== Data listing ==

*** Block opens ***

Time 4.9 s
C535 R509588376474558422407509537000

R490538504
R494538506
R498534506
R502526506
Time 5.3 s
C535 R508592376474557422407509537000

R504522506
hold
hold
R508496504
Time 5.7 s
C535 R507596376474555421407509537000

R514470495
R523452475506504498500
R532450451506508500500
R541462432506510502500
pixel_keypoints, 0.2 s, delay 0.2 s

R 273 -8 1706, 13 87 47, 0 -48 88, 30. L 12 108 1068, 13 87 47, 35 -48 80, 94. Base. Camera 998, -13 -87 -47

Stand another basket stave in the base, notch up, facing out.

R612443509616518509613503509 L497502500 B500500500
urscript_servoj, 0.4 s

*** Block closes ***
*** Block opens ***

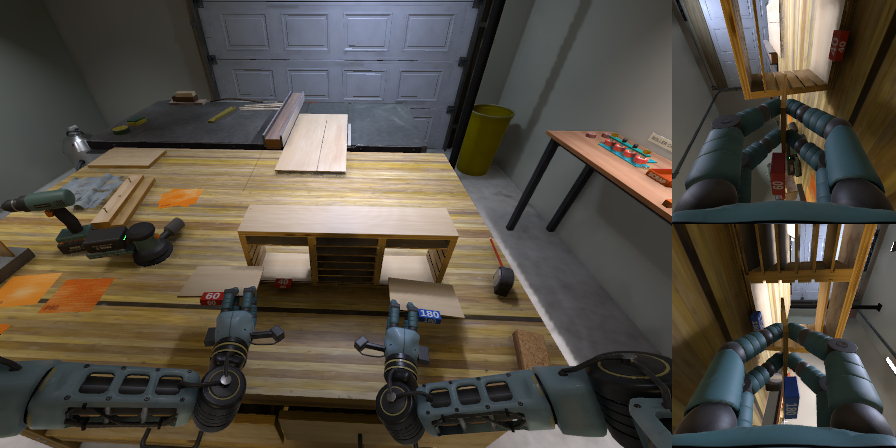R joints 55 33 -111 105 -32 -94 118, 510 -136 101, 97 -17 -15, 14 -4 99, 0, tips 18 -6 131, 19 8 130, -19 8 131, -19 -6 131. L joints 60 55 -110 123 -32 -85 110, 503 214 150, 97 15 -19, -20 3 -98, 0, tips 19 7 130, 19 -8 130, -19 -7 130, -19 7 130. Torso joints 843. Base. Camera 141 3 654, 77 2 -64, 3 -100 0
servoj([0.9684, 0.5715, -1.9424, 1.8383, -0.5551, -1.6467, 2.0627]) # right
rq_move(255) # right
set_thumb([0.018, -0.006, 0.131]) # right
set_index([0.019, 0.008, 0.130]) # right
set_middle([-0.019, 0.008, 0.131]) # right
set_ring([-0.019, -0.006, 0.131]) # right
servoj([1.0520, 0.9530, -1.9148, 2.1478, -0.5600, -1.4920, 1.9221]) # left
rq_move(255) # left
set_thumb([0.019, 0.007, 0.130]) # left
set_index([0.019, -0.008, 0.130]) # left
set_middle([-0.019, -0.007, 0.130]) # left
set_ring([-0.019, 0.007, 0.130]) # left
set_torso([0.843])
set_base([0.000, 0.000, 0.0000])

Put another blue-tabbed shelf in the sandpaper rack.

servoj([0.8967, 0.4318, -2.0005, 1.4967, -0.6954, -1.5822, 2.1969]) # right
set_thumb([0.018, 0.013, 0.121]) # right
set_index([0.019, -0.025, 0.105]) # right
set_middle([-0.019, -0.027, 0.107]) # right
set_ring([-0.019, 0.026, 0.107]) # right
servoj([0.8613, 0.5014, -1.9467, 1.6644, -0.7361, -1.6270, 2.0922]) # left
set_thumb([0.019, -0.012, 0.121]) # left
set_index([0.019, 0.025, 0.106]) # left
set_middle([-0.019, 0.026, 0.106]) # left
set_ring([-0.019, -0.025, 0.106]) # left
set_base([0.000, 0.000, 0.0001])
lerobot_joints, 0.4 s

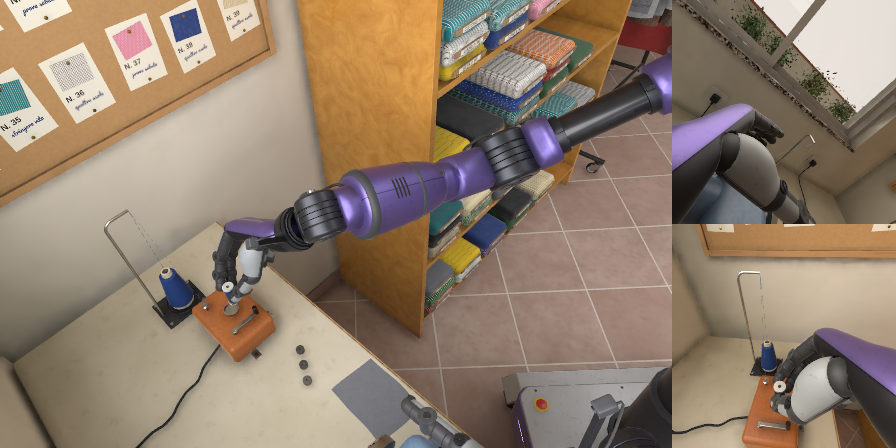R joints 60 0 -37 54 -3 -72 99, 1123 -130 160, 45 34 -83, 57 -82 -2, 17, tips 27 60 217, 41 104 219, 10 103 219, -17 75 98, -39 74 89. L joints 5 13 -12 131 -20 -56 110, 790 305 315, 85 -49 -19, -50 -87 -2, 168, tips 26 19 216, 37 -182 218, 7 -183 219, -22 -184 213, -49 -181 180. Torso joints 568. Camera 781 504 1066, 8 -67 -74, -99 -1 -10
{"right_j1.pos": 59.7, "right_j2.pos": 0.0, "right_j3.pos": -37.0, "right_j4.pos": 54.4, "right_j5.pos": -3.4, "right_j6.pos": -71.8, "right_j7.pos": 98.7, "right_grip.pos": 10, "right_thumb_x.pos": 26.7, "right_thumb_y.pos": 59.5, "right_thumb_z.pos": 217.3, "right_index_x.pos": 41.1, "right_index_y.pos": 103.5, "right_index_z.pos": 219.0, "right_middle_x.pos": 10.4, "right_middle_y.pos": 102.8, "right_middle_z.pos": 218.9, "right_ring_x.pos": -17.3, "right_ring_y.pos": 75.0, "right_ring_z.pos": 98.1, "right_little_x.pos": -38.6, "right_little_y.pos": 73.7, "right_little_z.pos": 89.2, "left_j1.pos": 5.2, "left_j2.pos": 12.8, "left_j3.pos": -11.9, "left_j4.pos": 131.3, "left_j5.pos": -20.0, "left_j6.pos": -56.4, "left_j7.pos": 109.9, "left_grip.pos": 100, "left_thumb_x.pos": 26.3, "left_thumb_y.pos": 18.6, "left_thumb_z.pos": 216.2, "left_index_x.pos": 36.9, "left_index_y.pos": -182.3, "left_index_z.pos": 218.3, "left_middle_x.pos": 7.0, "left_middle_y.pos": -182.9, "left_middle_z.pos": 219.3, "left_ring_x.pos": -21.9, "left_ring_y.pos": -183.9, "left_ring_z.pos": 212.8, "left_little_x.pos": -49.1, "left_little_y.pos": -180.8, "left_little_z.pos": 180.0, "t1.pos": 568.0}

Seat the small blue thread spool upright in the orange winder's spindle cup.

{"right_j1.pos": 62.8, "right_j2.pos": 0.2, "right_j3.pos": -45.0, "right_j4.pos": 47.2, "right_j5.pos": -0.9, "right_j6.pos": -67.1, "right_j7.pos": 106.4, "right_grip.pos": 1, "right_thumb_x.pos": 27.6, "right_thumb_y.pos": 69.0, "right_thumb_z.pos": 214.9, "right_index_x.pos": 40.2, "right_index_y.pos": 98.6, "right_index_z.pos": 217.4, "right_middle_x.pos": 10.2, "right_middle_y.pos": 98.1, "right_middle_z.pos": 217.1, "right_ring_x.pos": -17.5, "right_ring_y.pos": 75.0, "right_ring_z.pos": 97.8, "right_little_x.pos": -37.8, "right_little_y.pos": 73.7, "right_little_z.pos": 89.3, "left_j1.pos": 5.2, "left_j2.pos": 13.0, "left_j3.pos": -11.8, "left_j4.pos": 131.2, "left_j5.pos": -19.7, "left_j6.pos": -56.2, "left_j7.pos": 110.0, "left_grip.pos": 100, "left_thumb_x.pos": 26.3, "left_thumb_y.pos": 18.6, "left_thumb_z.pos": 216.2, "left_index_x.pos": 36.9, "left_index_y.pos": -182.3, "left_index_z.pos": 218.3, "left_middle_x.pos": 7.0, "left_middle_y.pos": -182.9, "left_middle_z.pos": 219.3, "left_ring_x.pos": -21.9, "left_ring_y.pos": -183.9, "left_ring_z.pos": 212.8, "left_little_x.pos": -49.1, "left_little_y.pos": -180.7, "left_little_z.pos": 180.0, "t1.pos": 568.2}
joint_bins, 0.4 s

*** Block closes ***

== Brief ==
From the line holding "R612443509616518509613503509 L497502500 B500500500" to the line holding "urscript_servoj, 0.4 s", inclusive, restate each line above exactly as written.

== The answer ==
R612443509616518509613503509 L497502500 B500500500
urscript_servoj, 0.4 s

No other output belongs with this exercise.